Re: [OT] Am I just a bad programmer?
by stevieb (Canon) on May 09, 2020 at 01:22 UTC

    Sounds to me that you actually enjoy the type of work that you're doing, it's just that your management is so in line with the profit margin mantra that they don't see your value.

    Earlier in life, I had to tow the line. Now, I take jobs I want, and say a big fsck you if I'm introduced into a project where politics overrule logic.

    Do what you've got to in order to get by, but don't throw away your personal desires because some team or management keeps you in a box.

    That's my $0.02.

Re: [OT] Am I just a bad programmer? (Bad employee)
by Anonymous Monk on May 08, 2020 at 13:10 UTC
    You've let this go on far too long, should have fired your boss long ago.
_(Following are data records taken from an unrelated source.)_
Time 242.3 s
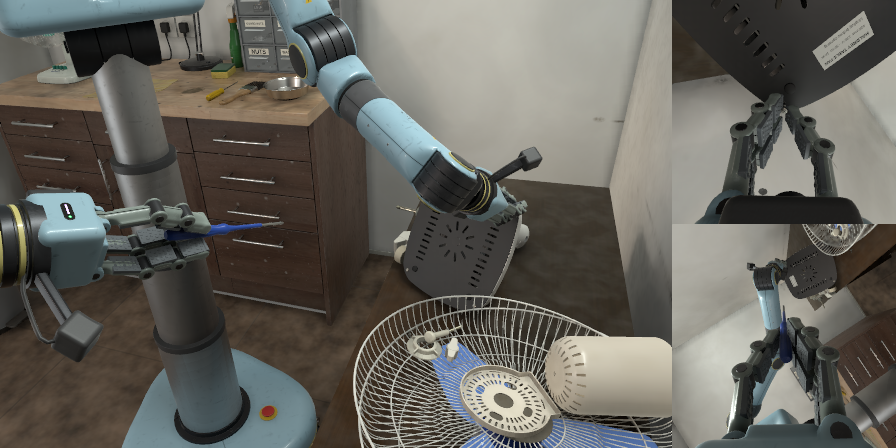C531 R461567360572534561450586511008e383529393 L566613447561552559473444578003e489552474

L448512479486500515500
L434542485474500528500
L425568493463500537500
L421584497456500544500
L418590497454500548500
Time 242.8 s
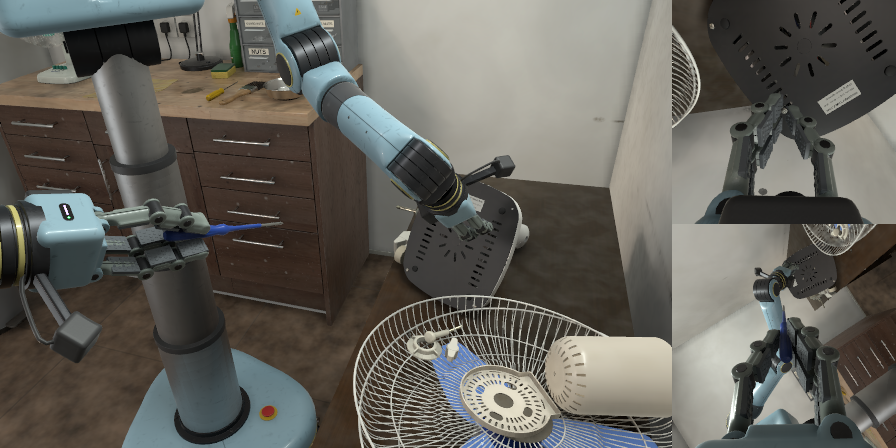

Be the boss.
Re: [OT] Am I just a bad programmer?
by perlfan (Vicar) on May 19, 2020 at 16:33 UTC
    Your goal should be to do what you enjoy - and literally refuse to do what you do not (assuming we're talking about productive Perl hacking). If you do it right, you will be untouchable and they will bend. And always have a back up plan if one day you are not as untouchable as you thought. The world has changed over night and now many places are going to stick with remote work. So know what's out there and what your real options are.

    >I fear I'll lose my job

    Shake that fear, friend. Don't let it have any power over you. Look what's it's doing to your health. You'd be happier living on the street migraine free and jobless. I assure you.